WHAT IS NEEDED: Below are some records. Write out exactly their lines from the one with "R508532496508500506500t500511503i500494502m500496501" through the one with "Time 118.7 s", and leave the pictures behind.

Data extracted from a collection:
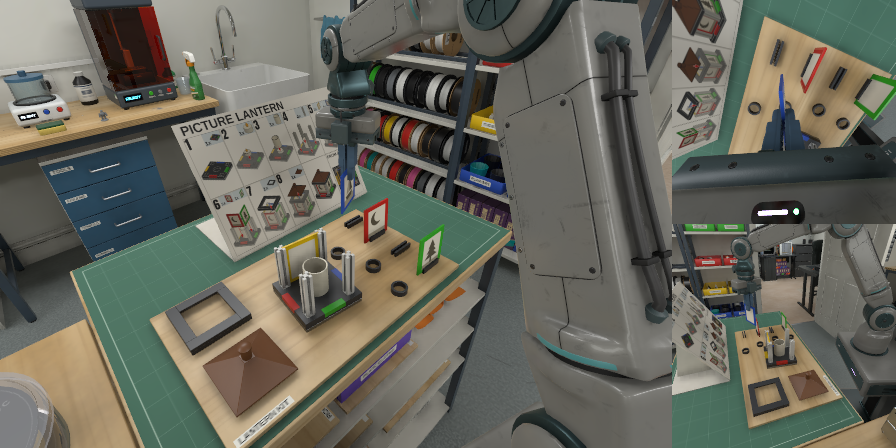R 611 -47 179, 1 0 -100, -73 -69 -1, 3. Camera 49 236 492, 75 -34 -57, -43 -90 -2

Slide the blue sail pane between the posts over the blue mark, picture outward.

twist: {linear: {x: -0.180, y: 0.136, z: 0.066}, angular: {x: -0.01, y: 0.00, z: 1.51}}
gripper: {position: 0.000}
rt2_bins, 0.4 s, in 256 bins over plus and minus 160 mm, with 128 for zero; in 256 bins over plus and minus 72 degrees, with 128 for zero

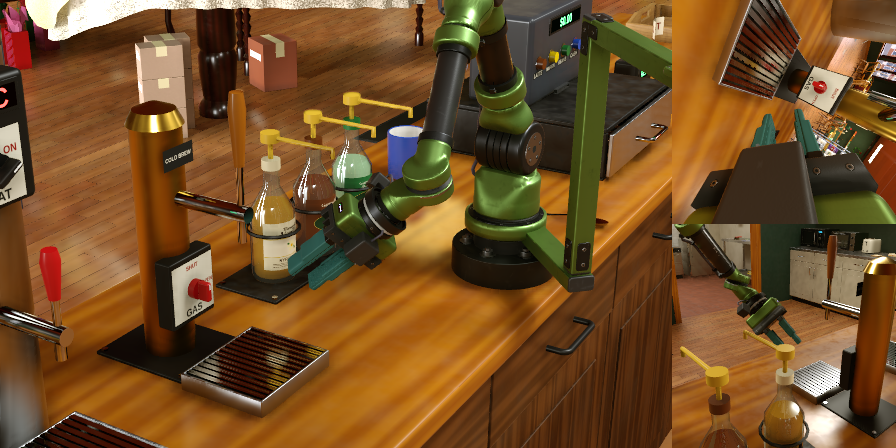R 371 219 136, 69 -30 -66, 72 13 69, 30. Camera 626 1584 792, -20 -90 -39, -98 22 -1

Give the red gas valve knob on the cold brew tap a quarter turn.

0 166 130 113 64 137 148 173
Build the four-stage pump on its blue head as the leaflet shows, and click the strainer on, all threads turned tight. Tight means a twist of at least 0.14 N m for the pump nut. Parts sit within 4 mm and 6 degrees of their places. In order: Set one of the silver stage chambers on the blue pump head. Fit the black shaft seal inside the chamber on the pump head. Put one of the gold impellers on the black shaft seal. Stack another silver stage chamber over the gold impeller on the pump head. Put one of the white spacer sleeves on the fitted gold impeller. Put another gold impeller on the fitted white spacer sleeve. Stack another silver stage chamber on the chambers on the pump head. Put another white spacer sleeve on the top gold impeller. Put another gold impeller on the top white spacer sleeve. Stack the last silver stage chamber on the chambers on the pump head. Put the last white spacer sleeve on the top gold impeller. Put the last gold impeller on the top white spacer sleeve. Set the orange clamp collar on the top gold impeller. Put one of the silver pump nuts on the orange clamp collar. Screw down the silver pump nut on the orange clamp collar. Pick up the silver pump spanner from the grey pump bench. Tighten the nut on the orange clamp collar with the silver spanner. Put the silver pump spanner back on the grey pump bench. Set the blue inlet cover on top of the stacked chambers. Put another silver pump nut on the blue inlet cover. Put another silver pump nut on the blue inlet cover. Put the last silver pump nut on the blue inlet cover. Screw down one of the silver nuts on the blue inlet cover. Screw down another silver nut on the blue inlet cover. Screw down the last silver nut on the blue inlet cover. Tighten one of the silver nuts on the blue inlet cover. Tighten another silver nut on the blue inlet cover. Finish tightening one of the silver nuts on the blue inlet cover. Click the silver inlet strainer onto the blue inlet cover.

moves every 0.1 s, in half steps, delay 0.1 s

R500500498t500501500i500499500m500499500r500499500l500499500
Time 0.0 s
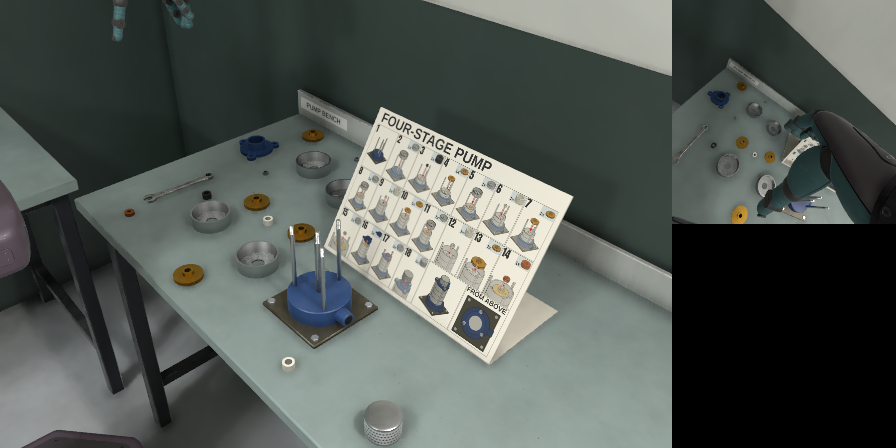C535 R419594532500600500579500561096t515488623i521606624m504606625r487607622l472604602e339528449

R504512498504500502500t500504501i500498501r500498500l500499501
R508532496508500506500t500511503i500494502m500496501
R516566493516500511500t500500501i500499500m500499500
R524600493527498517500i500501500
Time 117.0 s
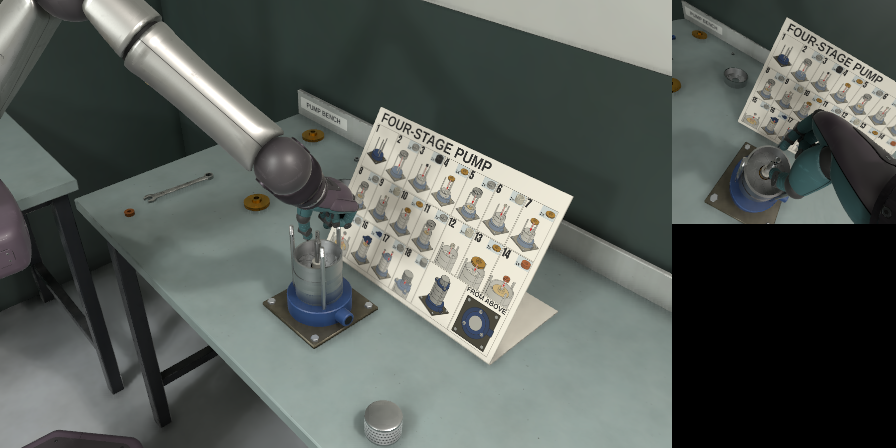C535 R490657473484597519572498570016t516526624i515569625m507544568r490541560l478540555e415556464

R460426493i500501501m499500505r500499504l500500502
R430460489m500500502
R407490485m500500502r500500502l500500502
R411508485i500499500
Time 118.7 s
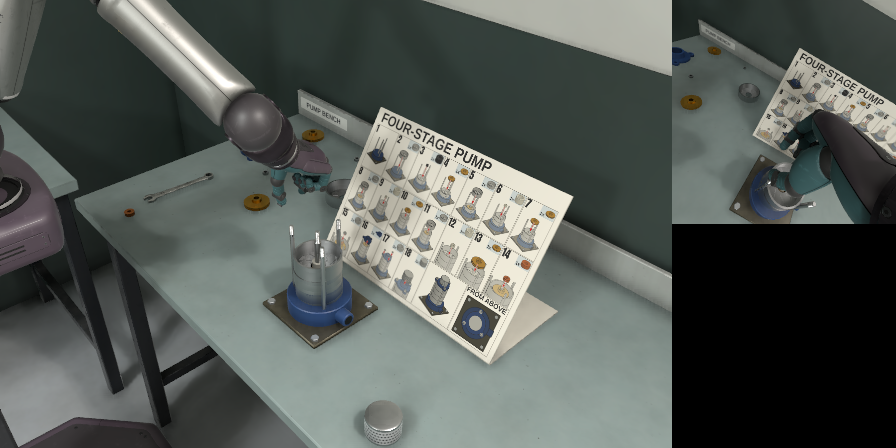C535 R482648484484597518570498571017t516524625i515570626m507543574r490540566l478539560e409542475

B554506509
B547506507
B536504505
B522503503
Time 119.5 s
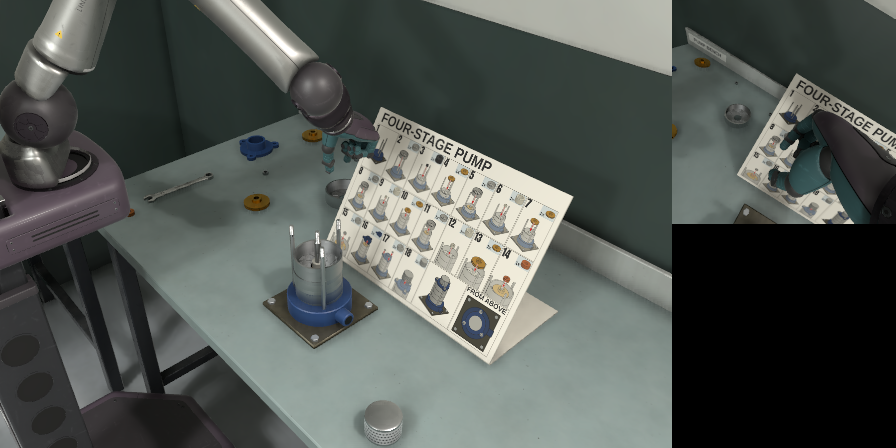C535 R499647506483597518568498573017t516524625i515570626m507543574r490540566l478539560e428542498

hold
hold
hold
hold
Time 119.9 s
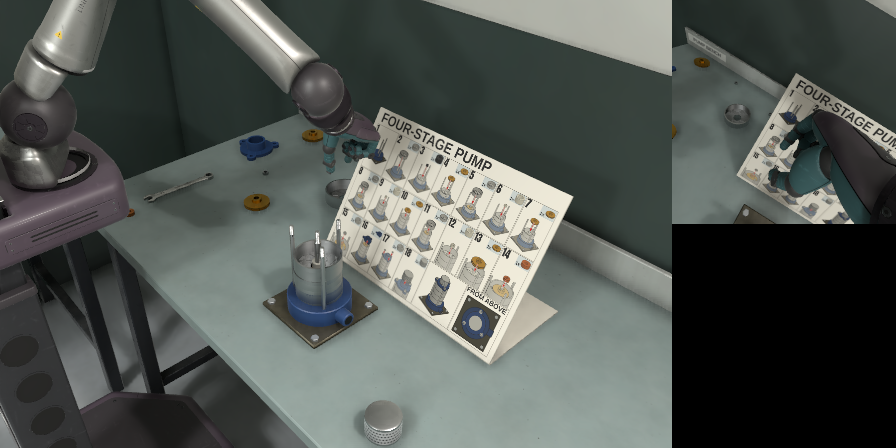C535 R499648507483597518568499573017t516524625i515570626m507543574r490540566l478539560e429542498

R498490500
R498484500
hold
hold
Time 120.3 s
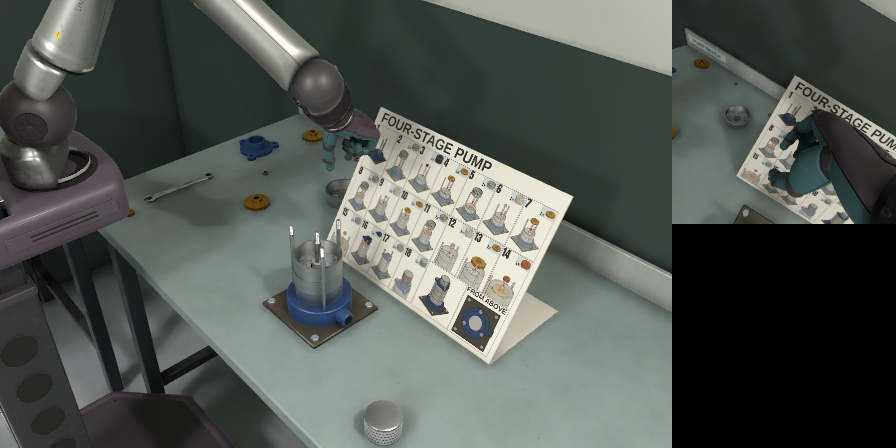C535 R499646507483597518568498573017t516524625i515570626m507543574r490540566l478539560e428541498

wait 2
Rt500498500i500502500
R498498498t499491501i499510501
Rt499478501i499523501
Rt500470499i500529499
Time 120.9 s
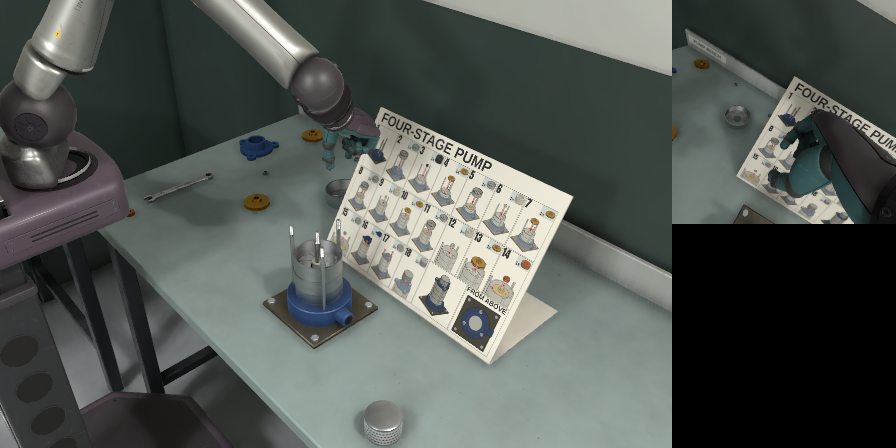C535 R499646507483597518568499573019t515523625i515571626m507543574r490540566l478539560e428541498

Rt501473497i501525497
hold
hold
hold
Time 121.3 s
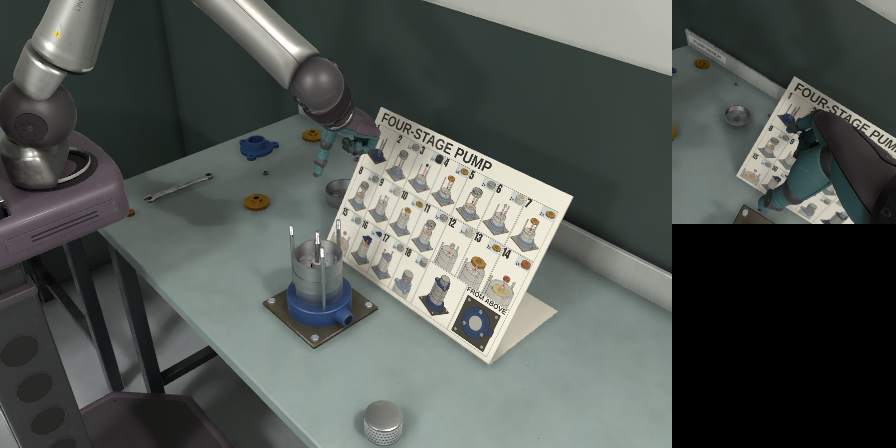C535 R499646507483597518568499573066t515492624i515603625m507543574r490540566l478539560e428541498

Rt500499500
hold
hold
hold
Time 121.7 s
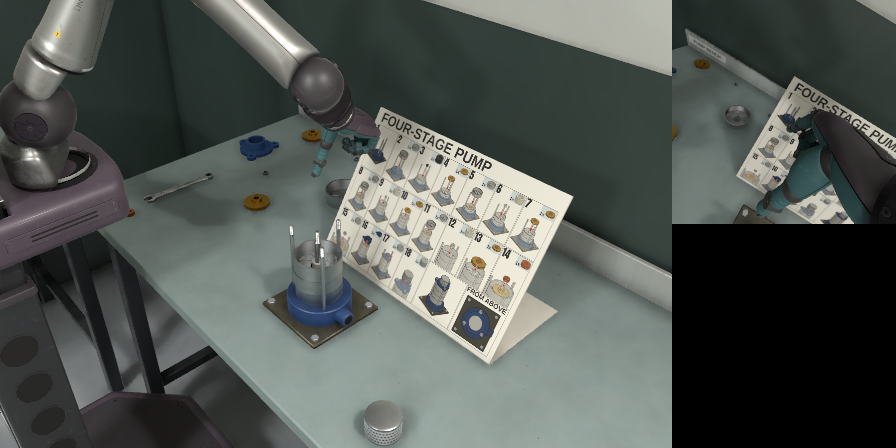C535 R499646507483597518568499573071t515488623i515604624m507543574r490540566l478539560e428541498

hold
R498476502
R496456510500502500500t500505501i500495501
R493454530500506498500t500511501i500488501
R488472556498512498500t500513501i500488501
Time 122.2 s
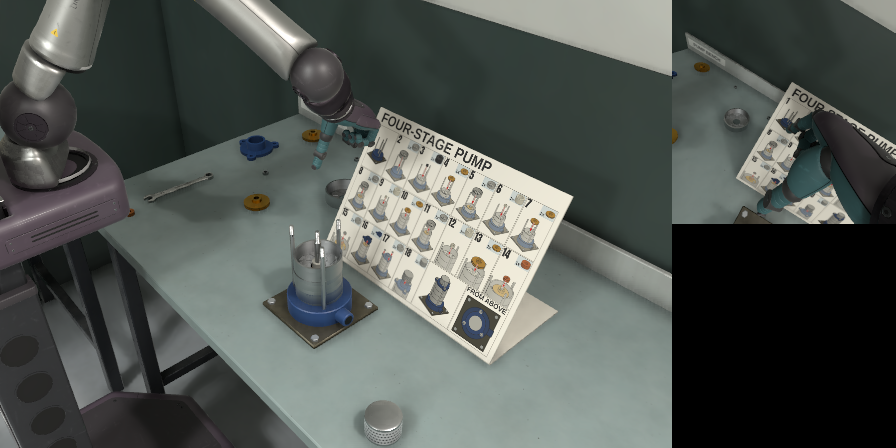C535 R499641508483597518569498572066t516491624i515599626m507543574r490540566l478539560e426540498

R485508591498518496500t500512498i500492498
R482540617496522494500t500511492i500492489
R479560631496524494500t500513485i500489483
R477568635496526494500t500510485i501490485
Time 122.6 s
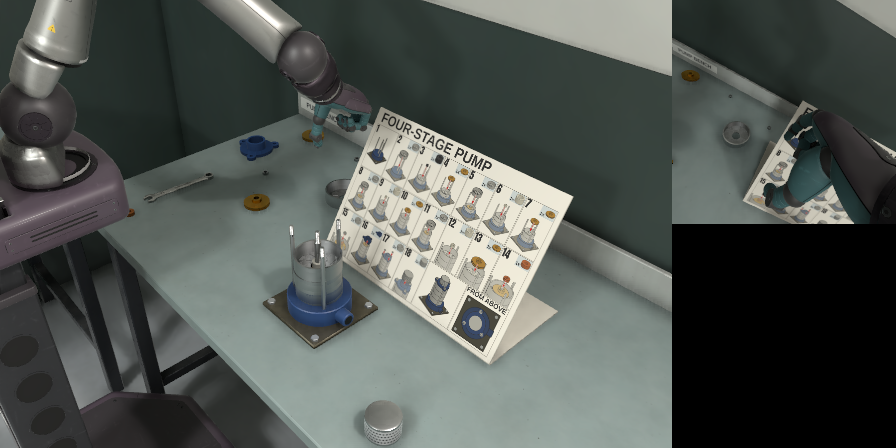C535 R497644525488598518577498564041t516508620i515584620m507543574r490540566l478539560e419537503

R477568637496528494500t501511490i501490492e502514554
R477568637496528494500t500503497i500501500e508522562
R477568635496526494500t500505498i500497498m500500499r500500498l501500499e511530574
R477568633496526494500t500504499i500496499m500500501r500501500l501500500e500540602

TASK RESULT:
R508532496508500506500t500511503i500494502m500496501
R516566493516500511500t500500501i500499500m500499500
R524600493527498517500i500501500
Time 117.0 s
C535 R490657473484597519572498570016t516526624i515569625m507544568r490541560l478540555e415556464

R460426493i500501501m499500505r500499504l500500502
R430460489m500500502
R407490485m500500502r500500502l500500502
R411508485i500499500
Time 118.7 s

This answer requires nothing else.